А ведь было время, когда доволен собой ходил. Ходил-расхаживал по станционным путям, девки — что местные, что проводницы поездов — глаз не отводили, застыдиться глазением не успевали — это когда работал он слесарем на родной станции на новейших паровозах, только на новейших. Специальность его называлась «дышлатник». Чистил он так называемые крейцкопы, что из баббита, тяжеленные, а он ими как мячиками играл — силища в руках была наследственная, и от отца, и от деда, и вообще ото всей его по мужской линии пролетарской родовы. Женщины же по третьему поколению из деревень краденые. Обычай. Ехал мужик в неблизкую деревню, высматривал там добрую и работящую и увозил. И мать Кондрашова, покойница ныне, и она увезенная была отцом, помощником машиниста, почетная и денежная работа была — помощник машиниста. А уж машинист, то вообще… Когда отец стал машинистом, избрали его в какой-то «викжель». Что это такое, младший Кондрашов не понимал, говорили, что профсоюз, чтобы права железнодорожников отстаивать перед всякими властями. И перед советскими, когда Советы пришли.

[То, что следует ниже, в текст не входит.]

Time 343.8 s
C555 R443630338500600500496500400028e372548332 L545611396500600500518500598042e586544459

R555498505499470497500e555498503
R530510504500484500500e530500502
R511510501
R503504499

А потом Феликс Дзержинский, что у самого Ленина за первого человека, он всех шибко важных железнодорожников на «первый-второй» рассчитал, и старшему Кондрашову повезло, в первых оказался, то есть опять на свое место — машинистом. И так до старости. И младший по тому же пути навострился. Но бес попутал. То есть, конечно, не бес. Грех так говорить. Но продвинули его по комсомольской линии, сам польстился, не без этого, только с того момента потерял он былую уверенность по земле ходить твердым шагом. Голос обрел, а шаг потерял. Отец к советской власти с уважением, конечно, но, на сына глядючи, кривиться стал. А когда сын поперек обычаю на местной белоручке женился, хотя какая уж такая белоручка, если пятая в семье учетчика с патронного завода, но все равно — белоручка, навоз от коровьего дерьма не отличает… Разладились отношения с отцом, а тут и мать померла. Разъехались, и всяк сам по себе. Потом армия, самый дальний восток, а теперь вот будто бы командир партизанского отряда имени товарища Щорса. И идет он на тайную встречу с самым, что ни на есть врагом советского народа.
Тропка меж тем на холм завиваться начала и, как только распрямилась на вершинке промеж сосен, тут и увидел Кондрашов, к кому шел.
Кривые сосенки на холме, знать, потому и выжили, что к строительству непригодны. Для дров же березы невпересчет кругом. На какой-то дерюге, что на пень накинута, сидел староста Корнеев, опершись обеими руками на лопату. А чуть поодаль на куче хвороста Пахомов развалился бороденкой кверху.
— А как насчет один на один? — спросил Кондрашов, подходя. — А лопата? Не закопать ли меня тут собрался? Так то нелегкое дело будет, больно крупного я формату.